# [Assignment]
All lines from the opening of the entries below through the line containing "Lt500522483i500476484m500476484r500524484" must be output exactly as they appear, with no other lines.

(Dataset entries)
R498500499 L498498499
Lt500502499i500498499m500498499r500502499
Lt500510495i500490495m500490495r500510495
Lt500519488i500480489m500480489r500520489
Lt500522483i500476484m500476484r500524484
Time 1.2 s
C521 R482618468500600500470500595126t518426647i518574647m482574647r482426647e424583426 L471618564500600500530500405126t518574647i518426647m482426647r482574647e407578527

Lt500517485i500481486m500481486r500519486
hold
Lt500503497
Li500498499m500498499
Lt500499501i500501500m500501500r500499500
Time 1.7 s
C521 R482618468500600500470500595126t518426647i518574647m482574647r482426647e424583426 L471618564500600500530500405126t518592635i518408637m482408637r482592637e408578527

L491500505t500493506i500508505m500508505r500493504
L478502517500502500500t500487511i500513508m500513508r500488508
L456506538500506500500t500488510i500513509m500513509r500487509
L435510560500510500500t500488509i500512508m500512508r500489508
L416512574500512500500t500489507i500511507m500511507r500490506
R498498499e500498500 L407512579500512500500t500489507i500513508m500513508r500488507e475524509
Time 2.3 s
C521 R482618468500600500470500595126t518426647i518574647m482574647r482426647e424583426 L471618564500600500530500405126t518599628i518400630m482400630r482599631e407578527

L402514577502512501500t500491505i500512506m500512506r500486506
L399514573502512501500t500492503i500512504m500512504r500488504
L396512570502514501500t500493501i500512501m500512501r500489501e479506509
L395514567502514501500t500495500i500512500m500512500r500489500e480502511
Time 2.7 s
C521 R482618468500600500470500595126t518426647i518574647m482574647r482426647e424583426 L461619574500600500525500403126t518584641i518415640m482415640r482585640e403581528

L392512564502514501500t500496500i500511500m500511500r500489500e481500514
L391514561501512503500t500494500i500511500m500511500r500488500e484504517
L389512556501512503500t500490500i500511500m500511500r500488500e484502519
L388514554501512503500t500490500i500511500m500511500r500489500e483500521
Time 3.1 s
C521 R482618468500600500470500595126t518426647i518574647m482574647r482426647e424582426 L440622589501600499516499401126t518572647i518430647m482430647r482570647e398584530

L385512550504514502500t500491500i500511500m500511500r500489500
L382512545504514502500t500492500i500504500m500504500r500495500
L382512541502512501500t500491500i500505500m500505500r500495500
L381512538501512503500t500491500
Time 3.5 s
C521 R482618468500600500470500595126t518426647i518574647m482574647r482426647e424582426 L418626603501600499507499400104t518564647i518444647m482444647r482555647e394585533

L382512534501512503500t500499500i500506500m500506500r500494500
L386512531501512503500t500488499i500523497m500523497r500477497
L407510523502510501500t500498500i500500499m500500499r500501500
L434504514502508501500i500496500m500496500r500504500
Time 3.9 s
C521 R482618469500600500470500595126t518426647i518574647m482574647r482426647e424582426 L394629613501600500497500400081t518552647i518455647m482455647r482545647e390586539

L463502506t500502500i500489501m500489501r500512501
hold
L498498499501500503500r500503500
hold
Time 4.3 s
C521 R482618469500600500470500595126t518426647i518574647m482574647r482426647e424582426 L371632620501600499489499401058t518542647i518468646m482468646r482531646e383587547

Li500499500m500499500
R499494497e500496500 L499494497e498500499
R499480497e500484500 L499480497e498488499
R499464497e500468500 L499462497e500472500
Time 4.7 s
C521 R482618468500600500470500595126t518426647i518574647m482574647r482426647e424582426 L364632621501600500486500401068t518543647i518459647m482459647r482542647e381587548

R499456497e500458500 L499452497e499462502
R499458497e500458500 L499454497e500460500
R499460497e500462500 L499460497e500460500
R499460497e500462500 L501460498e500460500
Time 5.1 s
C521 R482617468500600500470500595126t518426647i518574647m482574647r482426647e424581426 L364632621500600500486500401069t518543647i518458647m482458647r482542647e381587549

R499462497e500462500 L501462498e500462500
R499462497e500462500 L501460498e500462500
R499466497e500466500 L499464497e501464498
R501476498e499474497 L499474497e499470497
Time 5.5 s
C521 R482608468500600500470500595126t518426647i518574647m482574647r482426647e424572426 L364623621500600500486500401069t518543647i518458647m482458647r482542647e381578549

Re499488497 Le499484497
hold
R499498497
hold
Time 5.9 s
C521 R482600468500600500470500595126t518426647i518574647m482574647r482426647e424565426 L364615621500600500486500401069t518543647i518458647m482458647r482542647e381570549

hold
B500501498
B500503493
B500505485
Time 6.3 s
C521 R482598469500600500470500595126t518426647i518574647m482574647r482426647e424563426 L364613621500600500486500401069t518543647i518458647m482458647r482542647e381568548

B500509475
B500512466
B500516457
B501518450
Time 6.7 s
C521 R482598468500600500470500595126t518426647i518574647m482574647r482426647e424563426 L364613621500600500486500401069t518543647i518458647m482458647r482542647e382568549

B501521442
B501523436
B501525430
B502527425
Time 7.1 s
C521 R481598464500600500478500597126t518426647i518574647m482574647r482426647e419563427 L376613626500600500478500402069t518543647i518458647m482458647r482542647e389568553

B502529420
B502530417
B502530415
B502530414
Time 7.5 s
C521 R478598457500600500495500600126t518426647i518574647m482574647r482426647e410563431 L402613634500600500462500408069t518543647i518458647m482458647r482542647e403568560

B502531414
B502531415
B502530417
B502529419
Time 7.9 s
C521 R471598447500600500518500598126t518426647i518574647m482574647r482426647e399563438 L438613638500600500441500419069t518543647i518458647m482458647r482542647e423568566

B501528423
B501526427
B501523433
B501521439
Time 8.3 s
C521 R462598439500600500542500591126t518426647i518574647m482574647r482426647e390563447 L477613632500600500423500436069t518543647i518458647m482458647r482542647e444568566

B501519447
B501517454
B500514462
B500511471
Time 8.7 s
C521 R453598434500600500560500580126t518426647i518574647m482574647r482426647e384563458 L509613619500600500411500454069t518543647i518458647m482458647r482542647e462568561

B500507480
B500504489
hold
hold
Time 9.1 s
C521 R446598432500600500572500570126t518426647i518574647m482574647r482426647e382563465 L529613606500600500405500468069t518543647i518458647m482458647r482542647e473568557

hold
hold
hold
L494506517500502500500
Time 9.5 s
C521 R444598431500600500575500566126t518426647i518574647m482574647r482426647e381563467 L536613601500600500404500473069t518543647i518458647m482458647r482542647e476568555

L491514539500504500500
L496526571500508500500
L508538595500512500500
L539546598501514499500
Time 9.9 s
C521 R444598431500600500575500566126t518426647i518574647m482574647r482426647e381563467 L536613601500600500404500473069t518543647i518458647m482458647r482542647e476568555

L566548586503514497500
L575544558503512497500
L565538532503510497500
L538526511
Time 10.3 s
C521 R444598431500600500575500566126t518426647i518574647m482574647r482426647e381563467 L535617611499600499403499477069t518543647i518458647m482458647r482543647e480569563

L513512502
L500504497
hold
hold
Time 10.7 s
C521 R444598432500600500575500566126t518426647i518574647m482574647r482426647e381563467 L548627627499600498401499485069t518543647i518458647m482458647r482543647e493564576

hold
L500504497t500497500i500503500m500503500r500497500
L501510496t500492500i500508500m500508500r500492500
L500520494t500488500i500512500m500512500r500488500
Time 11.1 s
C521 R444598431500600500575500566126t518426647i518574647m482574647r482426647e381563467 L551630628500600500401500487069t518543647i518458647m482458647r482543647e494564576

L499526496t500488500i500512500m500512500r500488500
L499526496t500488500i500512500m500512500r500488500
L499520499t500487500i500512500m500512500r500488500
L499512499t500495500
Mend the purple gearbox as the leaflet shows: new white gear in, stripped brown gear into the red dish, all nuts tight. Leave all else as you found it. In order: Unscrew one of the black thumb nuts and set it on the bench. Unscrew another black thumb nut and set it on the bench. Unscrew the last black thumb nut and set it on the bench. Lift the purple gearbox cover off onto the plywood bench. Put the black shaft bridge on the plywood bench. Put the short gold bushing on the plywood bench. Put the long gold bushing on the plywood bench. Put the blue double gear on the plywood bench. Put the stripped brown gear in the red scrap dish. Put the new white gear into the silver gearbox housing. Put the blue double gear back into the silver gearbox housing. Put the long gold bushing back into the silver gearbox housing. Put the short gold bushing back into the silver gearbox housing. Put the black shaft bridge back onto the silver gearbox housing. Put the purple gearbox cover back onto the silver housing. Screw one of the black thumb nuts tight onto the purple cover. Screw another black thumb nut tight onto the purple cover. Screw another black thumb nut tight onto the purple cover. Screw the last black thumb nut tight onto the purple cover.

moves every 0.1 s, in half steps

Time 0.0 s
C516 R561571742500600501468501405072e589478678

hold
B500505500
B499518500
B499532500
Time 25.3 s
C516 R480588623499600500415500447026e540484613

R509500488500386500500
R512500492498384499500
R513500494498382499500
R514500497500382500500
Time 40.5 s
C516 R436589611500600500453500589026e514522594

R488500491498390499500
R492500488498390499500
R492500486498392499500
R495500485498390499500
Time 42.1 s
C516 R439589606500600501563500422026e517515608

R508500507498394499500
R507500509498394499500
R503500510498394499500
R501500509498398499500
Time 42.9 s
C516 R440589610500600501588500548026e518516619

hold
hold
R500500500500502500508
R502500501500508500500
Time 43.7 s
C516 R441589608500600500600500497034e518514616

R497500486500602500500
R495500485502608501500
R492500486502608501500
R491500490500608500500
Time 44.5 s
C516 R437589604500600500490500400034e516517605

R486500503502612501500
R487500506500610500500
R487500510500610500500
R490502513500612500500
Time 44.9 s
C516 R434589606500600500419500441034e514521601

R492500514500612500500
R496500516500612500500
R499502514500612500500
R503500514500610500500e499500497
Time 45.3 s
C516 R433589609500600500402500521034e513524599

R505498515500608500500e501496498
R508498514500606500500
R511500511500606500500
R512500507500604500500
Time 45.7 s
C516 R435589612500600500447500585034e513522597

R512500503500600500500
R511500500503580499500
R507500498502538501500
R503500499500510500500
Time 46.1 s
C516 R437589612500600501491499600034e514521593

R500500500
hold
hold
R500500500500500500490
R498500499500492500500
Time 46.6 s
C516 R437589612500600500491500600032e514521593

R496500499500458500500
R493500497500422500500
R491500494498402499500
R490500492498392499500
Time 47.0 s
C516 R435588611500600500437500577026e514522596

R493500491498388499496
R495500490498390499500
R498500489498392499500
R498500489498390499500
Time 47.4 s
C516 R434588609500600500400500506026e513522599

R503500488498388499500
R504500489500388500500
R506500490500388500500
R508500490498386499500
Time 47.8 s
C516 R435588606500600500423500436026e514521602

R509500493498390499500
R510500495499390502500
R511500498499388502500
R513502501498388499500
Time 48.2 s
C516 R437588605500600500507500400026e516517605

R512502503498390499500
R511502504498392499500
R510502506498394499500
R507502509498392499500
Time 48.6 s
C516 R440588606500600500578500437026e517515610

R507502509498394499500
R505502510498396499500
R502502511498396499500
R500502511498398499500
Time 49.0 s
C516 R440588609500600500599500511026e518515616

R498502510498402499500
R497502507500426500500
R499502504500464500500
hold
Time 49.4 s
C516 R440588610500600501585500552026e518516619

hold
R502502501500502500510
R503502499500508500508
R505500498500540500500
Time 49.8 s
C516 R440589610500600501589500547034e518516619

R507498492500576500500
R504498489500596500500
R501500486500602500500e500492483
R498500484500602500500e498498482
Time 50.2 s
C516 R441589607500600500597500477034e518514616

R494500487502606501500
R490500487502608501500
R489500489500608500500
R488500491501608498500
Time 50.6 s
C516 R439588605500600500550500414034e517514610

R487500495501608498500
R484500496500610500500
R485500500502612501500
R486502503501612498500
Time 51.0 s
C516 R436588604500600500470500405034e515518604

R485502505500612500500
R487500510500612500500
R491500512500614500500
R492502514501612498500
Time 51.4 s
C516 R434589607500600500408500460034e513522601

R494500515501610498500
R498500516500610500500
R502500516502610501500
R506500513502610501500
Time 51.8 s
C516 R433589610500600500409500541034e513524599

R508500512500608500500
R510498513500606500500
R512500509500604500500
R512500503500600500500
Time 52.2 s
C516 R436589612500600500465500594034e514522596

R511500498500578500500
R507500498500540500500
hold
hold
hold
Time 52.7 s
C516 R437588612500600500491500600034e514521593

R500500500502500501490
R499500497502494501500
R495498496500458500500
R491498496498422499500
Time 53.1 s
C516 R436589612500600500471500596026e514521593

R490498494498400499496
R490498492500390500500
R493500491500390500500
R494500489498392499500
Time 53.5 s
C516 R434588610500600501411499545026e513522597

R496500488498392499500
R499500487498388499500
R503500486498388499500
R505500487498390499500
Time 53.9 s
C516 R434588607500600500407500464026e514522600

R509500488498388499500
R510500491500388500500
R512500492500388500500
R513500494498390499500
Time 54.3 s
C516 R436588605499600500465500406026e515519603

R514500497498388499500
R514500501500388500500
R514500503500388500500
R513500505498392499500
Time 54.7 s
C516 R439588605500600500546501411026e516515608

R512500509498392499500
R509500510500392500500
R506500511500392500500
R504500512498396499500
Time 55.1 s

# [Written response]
R498500499 L498498499
Lt500502499i500498499m500498499r500502499
Lt500510495i500490495m500490495r500510495
Lt500519488i500480489m500480489r500520489
Lt500522483i500476484m500476484r500524484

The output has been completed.